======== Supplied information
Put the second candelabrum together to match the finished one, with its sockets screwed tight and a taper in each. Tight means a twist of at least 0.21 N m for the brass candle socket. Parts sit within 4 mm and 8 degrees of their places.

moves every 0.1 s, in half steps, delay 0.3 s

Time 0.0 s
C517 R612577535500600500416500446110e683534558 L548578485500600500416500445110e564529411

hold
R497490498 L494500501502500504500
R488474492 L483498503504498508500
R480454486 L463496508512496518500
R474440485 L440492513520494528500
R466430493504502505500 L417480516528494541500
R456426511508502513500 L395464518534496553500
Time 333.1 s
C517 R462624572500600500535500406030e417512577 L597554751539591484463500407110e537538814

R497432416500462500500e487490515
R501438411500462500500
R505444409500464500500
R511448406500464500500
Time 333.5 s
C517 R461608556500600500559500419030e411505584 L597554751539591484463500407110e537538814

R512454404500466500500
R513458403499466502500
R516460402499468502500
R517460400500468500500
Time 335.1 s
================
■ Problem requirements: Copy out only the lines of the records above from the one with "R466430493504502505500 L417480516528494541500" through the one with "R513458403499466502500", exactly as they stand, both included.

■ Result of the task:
R466430493504502505500 L417480516528494541500
R456426511508502513500 L395464518534496553500
Time 333.1 s
C517 R462624572500600500535500406030e417512577 L597554751539591484463500407110e537538814

R497432416500462500500e487490515
R501438411500462500500
R505444409500464500500
R511448406500464500500
Time 333.5 s
C517 R461608556500600500559500419030e411505584 L597554751539591484463500407110e537538814

R512454404500466500500
R513458403499466502500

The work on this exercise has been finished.